The enigma surrounding the Phaistos Disc

Another striking artifact dating back to ancient Greek was discovered in 1908 by Italian archaeologist Luigi Pernier inside the ancient Minoan palace-site of Phaistos.

The ancient disk measures 15 centimeters in diameters and is covered with an intricate series of symbols and spirals on both sides.

The side B of the disc of Phaistos, as displayed in the Archaeological Museum of Heraklion after the 2014 renovation. Image Credit: Wikimedia Commons.
The side B of the disc of Phaistos, as displayed in the Archaeological Museum of Heraklion after the 2014 renovation. Image Credit: Wikimedia Commons.

Considered one of the greatest archeological mysteries in history, the Phaistos disk has refused to reveal any of its secrets. Until this date, its original place of manufacture, meaning, and purpose remain highly debated subjects among scholars.

It features 231 tokens composed of 45 distinct signs, which are believed to have been made on the surface of the disc by pressing down a kind of hieroglyphics seal into the disc of soft clay. The message the disk bears has still not been translated, although numerous attempts at doing so have been made. According to scholars, the Phaistos disk has 61 “words,” 31 on side A, and 30 on side B.

Scholars say that its contents are not clear to be a script, although most attempted decipherments suggest that it may be. The reason why experts have not been able to decipher the message is that there are no known examples of identical or similar symbols like those on the disk on any other artifact from antiquity.

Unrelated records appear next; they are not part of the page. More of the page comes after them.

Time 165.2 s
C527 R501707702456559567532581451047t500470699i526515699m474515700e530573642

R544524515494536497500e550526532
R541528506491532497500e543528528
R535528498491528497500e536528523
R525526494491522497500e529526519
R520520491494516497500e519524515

A 7,000-year-old Bird-man?

Literally referred to as a 7,000-year-old archaeological enigma, the small statue which experts say depicts a bird-like figure was carved from granite without the use o metal tools. Initial analysis has revealed the statue most likely dates back form the Final Neolithic Period. The exact region where the item was carved remains a mystery, although some experts suggest that it originated somewhere from the northern Greek regions of Thessaly or Macedonia.

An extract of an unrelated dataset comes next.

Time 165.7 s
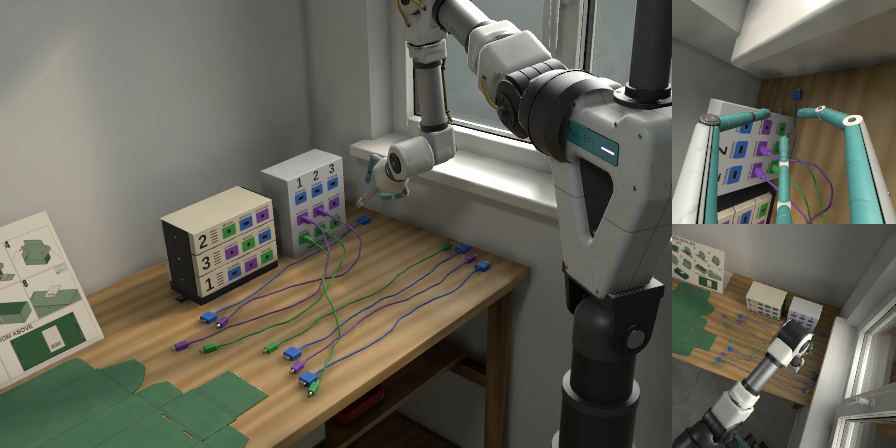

Measuring 36 centimeters, the odd figurine has a pointed nose, cylindrical legs, and a round belly. Its origins and exact purpose remain an enigma. According to the National Archaeological Museum in Athens, the figure is asexual as it displays no signs of breasts or genitals.

Whether the lack of breasts or genitals is intentional or not remains disputed and may be the result of the challenging process of carving granite without the use of metal tools.

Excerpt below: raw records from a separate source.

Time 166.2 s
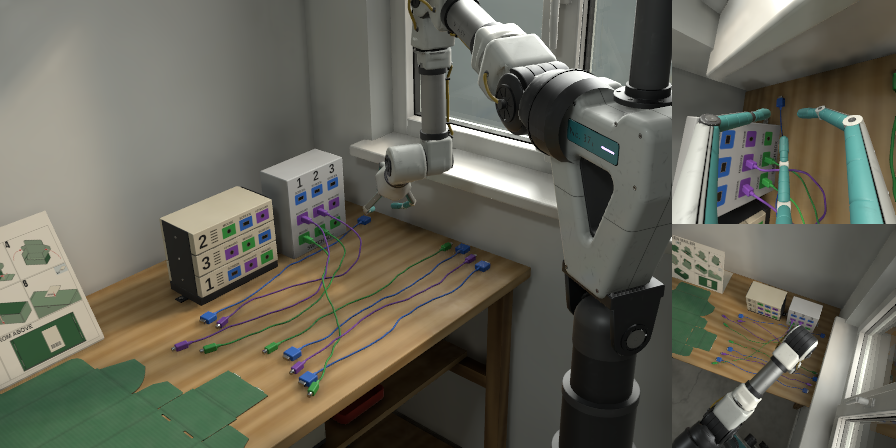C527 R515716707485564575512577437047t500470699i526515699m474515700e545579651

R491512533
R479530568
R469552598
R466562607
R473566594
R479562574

Some scholars argue that it may have been intentional, bearing a message from ancient societies about gender.

“It could depict a human-like figure with a bird-like face or a bird-like entity which has nothing to do with man but with the ideology and symbolism of the Neolithic society,” revealed Katya Manteli, an archaeologist with the museum, in an interview with Reuters.

The bird-like figure is unique since unlike most Neolithic figures, which were made of soft stone, this one was carved of hard rock despite the lack of metal tools of the time.